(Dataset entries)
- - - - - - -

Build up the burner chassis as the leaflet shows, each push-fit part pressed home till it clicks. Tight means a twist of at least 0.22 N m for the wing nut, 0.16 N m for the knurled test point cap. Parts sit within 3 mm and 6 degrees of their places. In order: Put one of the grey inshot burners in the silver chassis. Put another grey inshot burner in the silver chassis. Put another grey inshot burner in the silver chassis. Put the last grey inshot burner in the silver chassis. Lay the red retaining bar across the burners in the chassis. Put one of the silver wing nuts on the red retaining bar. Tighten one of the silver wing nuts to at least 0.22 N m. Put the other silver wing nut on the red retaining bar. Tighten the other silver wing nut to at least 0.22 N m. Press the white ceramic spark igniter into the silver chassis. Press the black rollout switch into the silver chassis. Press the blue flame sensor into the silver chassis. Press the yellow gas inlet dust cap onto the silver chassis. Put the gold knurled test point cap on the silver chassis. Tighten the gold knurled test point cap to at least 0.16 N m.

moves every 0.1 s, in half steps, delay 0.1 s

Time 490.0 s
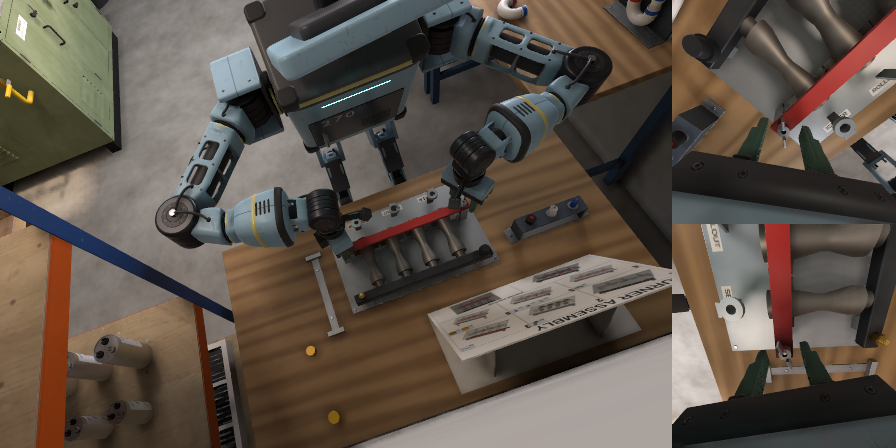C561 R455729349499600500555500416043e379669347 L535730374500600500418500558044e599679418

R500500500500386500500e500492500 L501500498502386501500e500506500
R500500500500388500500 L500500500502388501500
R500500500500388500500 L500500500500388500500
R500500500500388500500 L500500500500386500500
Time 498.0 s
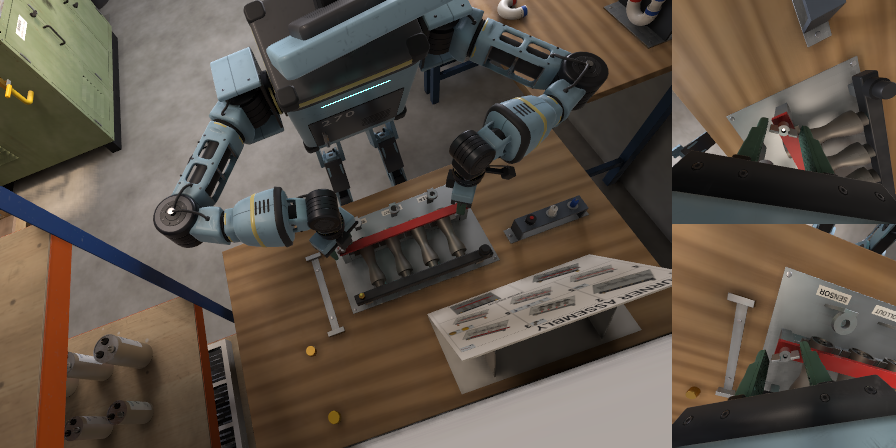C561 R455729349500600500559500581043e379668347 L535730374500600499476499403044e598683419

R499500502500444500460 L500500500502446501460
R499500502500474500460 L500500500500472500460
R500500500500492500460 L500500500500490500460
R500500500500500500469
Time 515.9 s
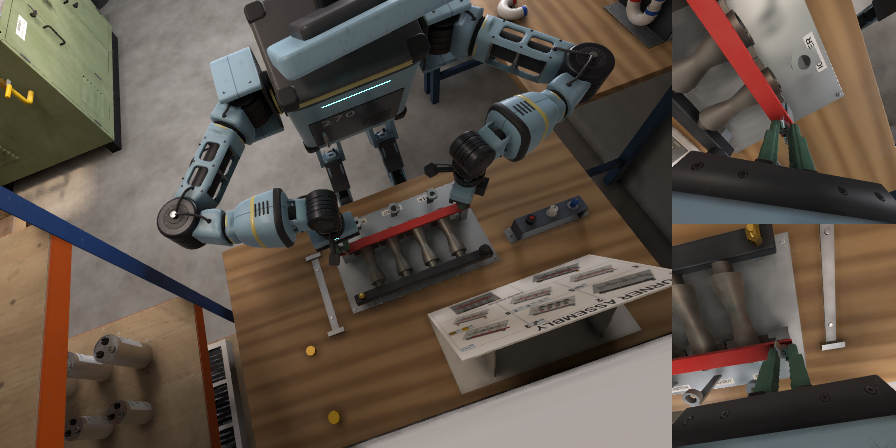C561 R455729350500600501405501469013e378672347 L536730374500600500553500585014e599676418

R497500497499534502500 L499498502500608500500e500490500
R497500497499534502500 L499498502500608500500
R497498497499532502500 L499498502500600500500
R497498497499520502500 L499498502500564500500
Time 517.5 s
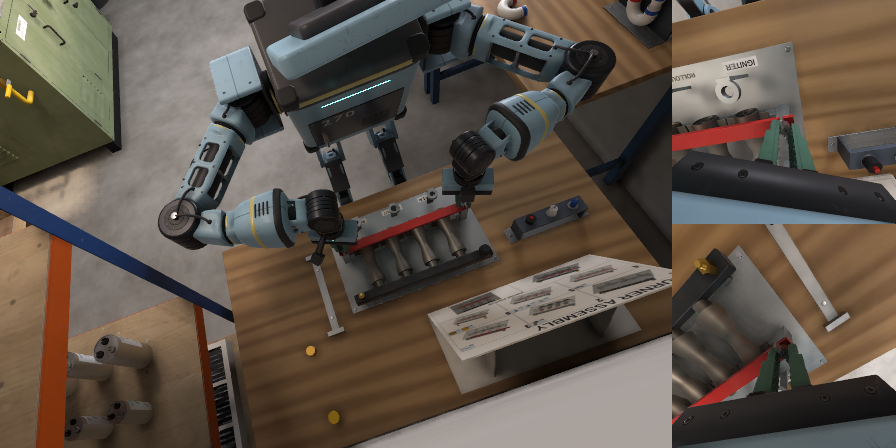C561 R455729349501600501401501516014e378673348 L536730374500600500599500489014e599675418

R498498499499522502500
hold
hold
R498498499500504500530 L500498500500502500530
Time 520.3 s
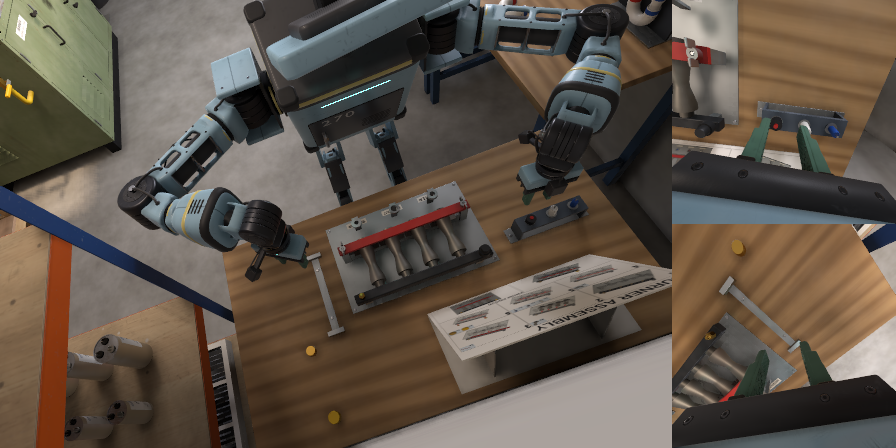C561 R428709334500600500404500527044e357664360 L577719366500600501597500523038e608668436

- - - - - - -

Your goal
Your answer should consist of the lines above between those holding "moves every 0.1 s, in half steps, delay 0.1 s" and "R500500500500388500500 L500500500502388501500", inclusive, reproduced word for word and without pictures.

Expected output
moves every 0.1 s, in half steps, delay 0.1 s

Time 490.0 s
C561 R455729349499600500555500416043e379669347 L535730374500600500418500558044e599679418

R500500500500386500500e500492500 L501500498502386501500e500506500
R500500500500388500500 L500500500502388501500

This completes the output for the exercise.